Girls: no midriff-baring blouses, stiletto heels, miniskirts.
Boys: no sagging pants, muscle shirts.
But do the math.
“Rules” + “teenager” = “challenges.”
If the skirt is an acceptable length, can a boy wear it?
Can a girl attend her prom in a tuxedo?
In recent years, a growing number of teenagers have been dressing to articulate — or confound — gender identity and sexual orientation. Certainly they have been confounding school officials, whose responses have ranged from indifference to applause to bans.
Last week, a cross-dressing Houston senior was sent home because his wig violated the school’s dress-code rule that a boy’s hair may not be “longer than the bottom of a regular shirt collar.” Last month, officials at a high school in Cobb County, Georgia, sent home a boy who favored wigs, make-up and skinny jeans. In August, a Mississippi student’s senior portrait was barred from her yearbook because she had posed in a tuxedo.
Other schools are more accepting of unconventional gender expression. In September, a freshman girl at Rincon High School in Tucson who identifies as male was nominated for homecoming prince. Last May, a gay male student at a Los Angeles high school was crowned prom queen.
Dress-code conflicts often reflect a generational divide, with students coming of age in a culture that is more accepting of ambiguity and difference than that of the adults who make the rules.

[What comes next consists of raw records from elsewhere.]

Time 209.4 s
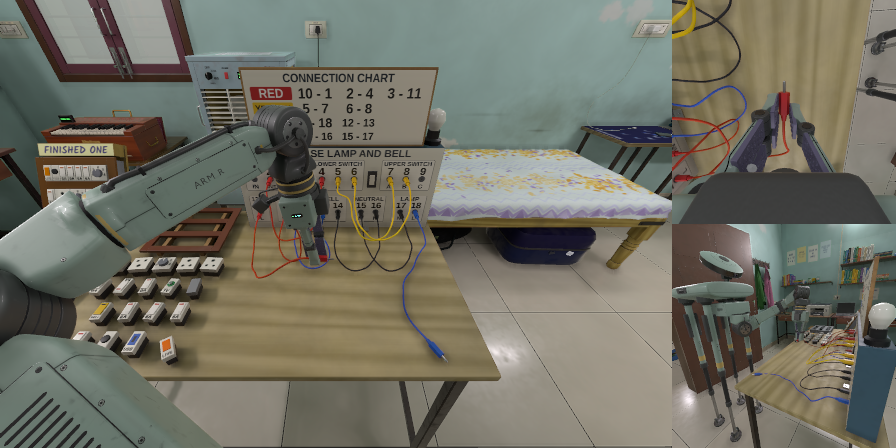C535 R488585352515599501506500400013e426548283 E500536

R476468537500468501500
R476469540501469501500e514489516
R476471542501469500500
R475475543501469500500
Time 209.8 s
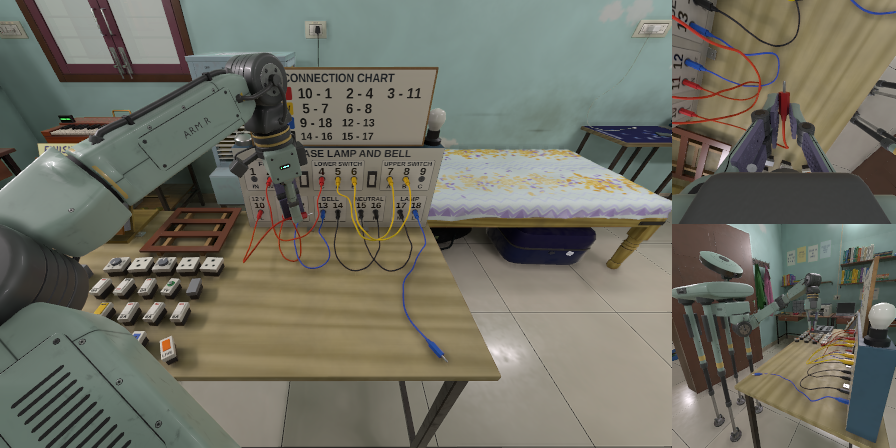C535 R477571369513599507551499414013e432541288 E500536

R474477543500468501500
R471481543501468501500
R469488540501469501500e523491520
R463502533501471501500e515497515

“This generation is really challenging the gender norms we grew up with,” said Diane Ehrensaft, an Oakland psychologist who writes about gender. “A lot of youths say they won’t be bound by boys having to wear this or girls wearing that. For them, gender is a creative playing field.” Adults, she added, “become the gender police through dress codes.”
Dress is always code, particularly for teenagers eager to telegraph evolving identities. Each year, schools hope to quell disruption by prohibiting the latest styles that signify a gang affiliation, a sexual act or drug use.
But when officials want to discipline a student whose wardrobe expresses sexual orientation or gender variance, they must consider anti-discrimination policies, mental health factors, community standards and classroom distractions.
And safety is a critical concern. In February last year, Lawrence King, an eighth-grader from Oxnard, California, who occasionally wore high-heeled boots and makeup, was shot to death in class by another student.
Although dress code disputes are largely anecdotal, popping up in the news when a lawsuit threat emerges, educators and psychologists say that more schools will have to address them in the near future. There are 4,118 gay-straight alliance clubs in high schools across the US, which raise awareness of such issues. Gender-boundary questions are even bubbling up in elementary schools, with parents seeking to pave the way for their children, in blogs like acceptingdad.com and labelsareforjars.wordpress.com.
At minimum, more students are trying on their curiosity for size. Typically during “Mix ‘n’ Match Day,” at Ramapo High School in Spring Valley, New York, students might wear polka dots with stripes, said Diane Schneider, a teacher who is a co-chairwoman of the Hudson Valley chapter of the Gay, Lesbian and Straight Education Network. But this year, she said, “about 50 kids came as cross-dressers.”